Возможно, хозяин сам захотел разобраться с убийцей и воспользовался служебной повозкой для того, чтобы доставить его к себе в Гавану. Это ладно; но что касается девчонки, что-то не вязалось. То, в чем провинилась Хосефа, наказывалось обычно поркой на месте. Она подтвердила: да, выпороли, и в доказательство показала свежие рубцы, и посадили в каталажку там же, в имении, но потом вдруг надели цепь, на телеге отправили в Пласетас, где на другой день водворили в зарешеченную повозку в компанию к Адану и повезли. Куда? Надо подумать, к хозяину. Зачем? Адан в твердой уверенности заявил: "Чтобы повесить".

Но молодая женщина только пожимала плечами: не знаю, да и все тут.

Оба с опаской почему-то посматривали в мою сторону; я копалась в бумагах. Это были все служебные донесения. "В связи с появлением различных неприятных слухов докладываю Вашей Милости о настроениях негров в подведомственной мне территории.

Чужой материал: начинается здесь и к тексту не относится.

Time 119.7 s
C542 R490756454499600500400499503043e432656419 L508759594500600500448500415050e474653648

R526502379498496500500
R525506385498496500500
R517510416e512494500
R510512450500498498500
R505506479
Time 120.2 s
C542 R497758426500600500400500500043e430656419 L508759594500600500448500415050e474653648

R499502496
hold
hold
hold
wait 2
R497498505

Негры босаль, по причине их тупости, никакой опасности не представляют, ибо не имеют зачастую возможности договориться друг с другом, плохо понимая испанский.

Гораздо серьезнее дела обстоят в среде негров-креолов, которые более способны оценить обстоятельства и между которыми нередки даже грамотные"… Это он был прав, подумала я, что касается нашей компании – из четверых было трое грамотных, из них двое креолов, а одна имела в детстве гувернантку… да, среди негров такие компании попадались нечасто.

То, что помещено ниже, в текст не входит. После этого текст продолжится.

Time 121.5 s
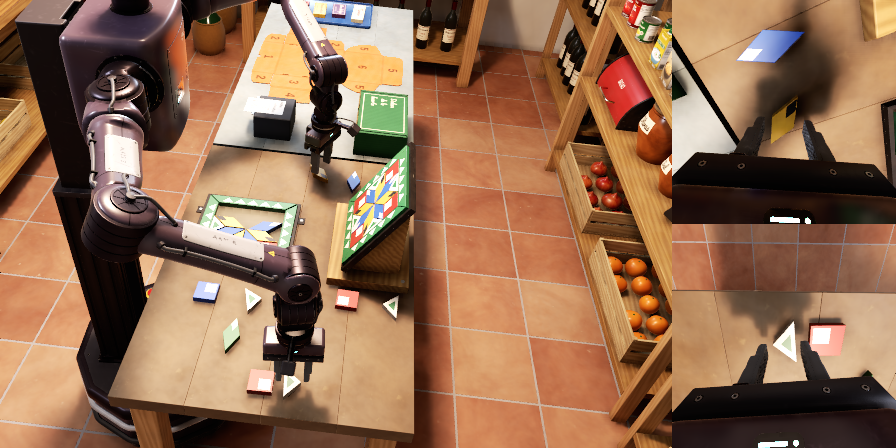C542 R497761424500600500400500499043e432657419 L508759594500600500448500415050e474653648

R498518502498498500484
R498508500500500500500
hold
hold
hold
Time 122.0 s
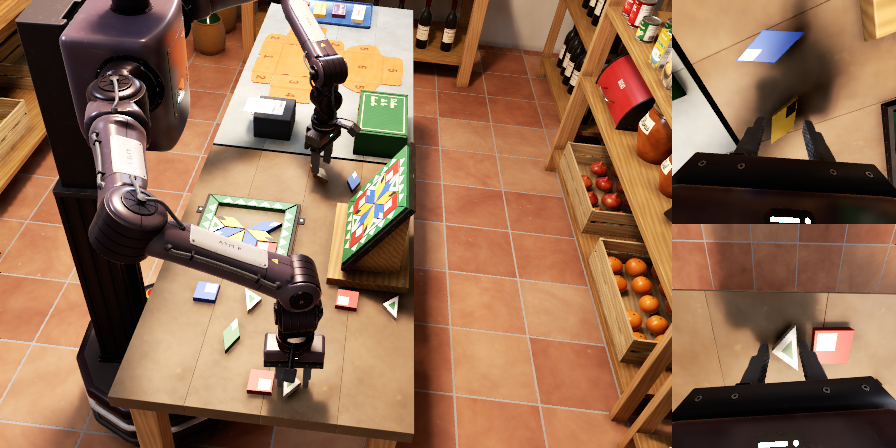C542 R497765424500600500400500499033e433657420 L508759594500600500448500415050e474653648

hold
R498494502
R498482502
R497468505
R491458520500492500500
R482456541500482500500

Никакого указания на происхождение денег (а их было уйма) мне найти не удалось, принадлежали ли они сеньору Суаресу или кому-нибудь еще, а потом – стоп! – кое-что интересное! Это было, как можно понять, письмо управляющего – того самого доверенного – дону Федерико лично.

"От Хосефы в деле, что вы задумали, будет мало проку, по моему мнению. Можно, конечно, пообещать ей вольную и много чего еще, но только мне кажется, эта негритянка слишком бестолкова для такого деликатного задания. Что касается Адана, степень его провинности столь велика, что заслуживает веревки; но коль скоро вы полагаете, что он может быть вам полезен, не могу противоречить. Он оказывал немало услуг в том качестве, в каком вы хотите его использовать и сейчас; но опасаюсь, что в данном случае он предпочтет не слушать обещаний и даст согласие, чтоб только сбежать, предоставив на нашу долю дополнительные заботы о его розыске".